Deciding to study law in Michigan takes careful consideration. Perhaps you determined that a degree in pre-law studies is your course of study before entering law school in Michigan. However, you might realize early on that law schools admit students with perseverance and challenging majors.
Although pre-law programs are part of many colleges in Michigan, you could find yourself preparing in non-traditional ways. Whether you decide to pursue a traditional undergraduate degree or a pre-law degree, consider an educational plan to help in your future law career.
Michigan Pre-Law Programs
Committing to seek a pre-law studies degree is a decision that you know certainly entails your future to practice law in Michigan. If so, there are nine pre-law schools in Michigan offering this type of program. For instance, Michigan State University in East Lansing offers one program in pre-law. In 2015, 71 students earned a degree in pre-law at this institution.
Aside from Michigan State University, the University of Detroit Mercy is part of the pre-law schools in this state. Located in Detroit, the institution offers one pre-law program. Ferris State University at Big Rapids, Grand Rapids Community College in Grand Rapids, Alpena Community College located in Alpena and Gobebic Community College at Ironwood all offer one pre-law degree program each.
If you need more options, consider Madonna University in Livonia and Northern Michigan University in Marquette. Both colleges provide two pre-law studies programs. However, Cornerstone University in Grand Rapids does not currently offer any pre-law programs. While pre-law programs may be a course of study you want to pursue, consider the admission process of the best law schools in Michigan. Surprisingly, the best law schools in Michigan admit students with a predisposition for challenges and strong critical thinking skills.
Study Plan Prior to Law School
Whether you are pursuing a law degree in Michigan or any other state, U. S. students must earn a Juris Doctor degree or J. D. from an accredited school. First, an undergraduate student receives a bachelor’s degree from an accredited institution and registers for the Law School Admissions Test or LSAT. Many schools also call LSAT the Legal Studies Aptitude Test. Regardless of the name, the LSAT scores determine your eligibility for the best law schools in Michigan.
Law schools evaluate scores between 120 and 180 to decide enrollment. Usually, an average score of 150 is an adequate measure of capability for law school. In Michigan, besides earning an undergraduate degree, you also must be at least 18 years old, possess good moral character, be fit to practice law, apply for the bar examination, pay fees and pass the bar examination. The Bar Exam consists of 200 multiple choice questions from the Multistate Bar Exam or MBE of the National Conference of Bar Examiners.
Before entering the best law schools in Michigan, plan your course of study with a school counselor or admissions staff member. Unlike other professions where specific schools require prerequisites to continue in the program, you can determine your undergraduate education plan.
While you still need to earn a bachelor’s degree from an accredited school, look into courses that focus on introductory law, criminal justice, political science, government, mathematics and economics. Of course, subjects like American history, world history, urban development, communications, international studies and sociology are excellent courses to add to your education plan too.

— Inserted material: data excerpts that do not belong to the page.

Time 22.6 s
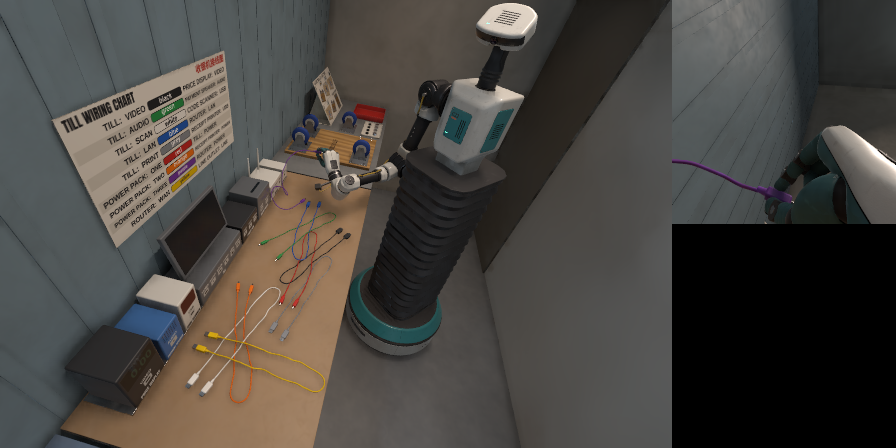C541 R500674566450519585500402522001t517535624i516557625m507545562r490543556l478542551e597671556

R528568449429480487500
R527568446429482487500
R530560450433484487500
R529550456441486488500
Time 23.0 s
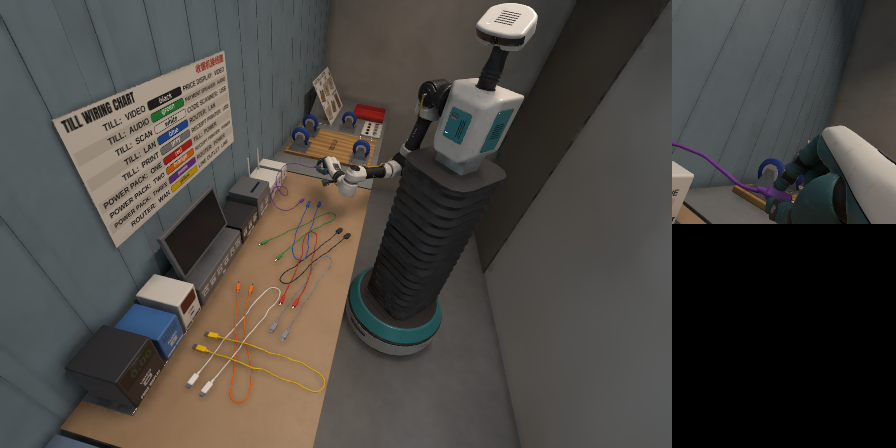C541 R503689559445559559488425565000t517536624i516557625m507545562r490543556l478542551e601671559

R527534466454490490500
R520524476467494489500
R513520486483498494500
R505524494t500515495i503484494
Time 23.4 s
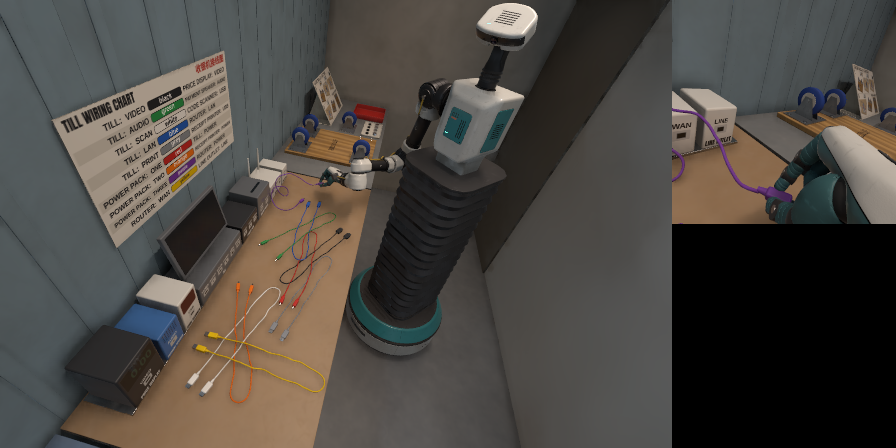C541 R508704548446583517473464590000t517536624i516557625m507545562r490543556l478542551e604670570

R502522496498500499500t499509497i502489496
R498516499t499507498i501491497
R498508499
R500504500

Helpful Degrees for Law School
Since you need 60 semester hours or 90 quarter hours to earn an undergraduate degree, certain degrees help pre-law students enter the preferred law schools. For example, law schools admitted more than 60 percent of students with degrees in political science, criminal justice, psychology, English, history, arts and humanities, economics, philosophy and sociology.
Other degrees that may be helpful for admission to law school are philosophy, classics and engineering. Law schools look for students with challenging academic repertoires but not necessarily a pre-law degree.
While attending pre-law schools in Michigan may be your plan of study, consider the admission process. Do the law schools prefer students with law knowledge before entering the program or academic success? Determine whether you want to challenge yourself before deciding on a career in law to ensure a positive experience in law school.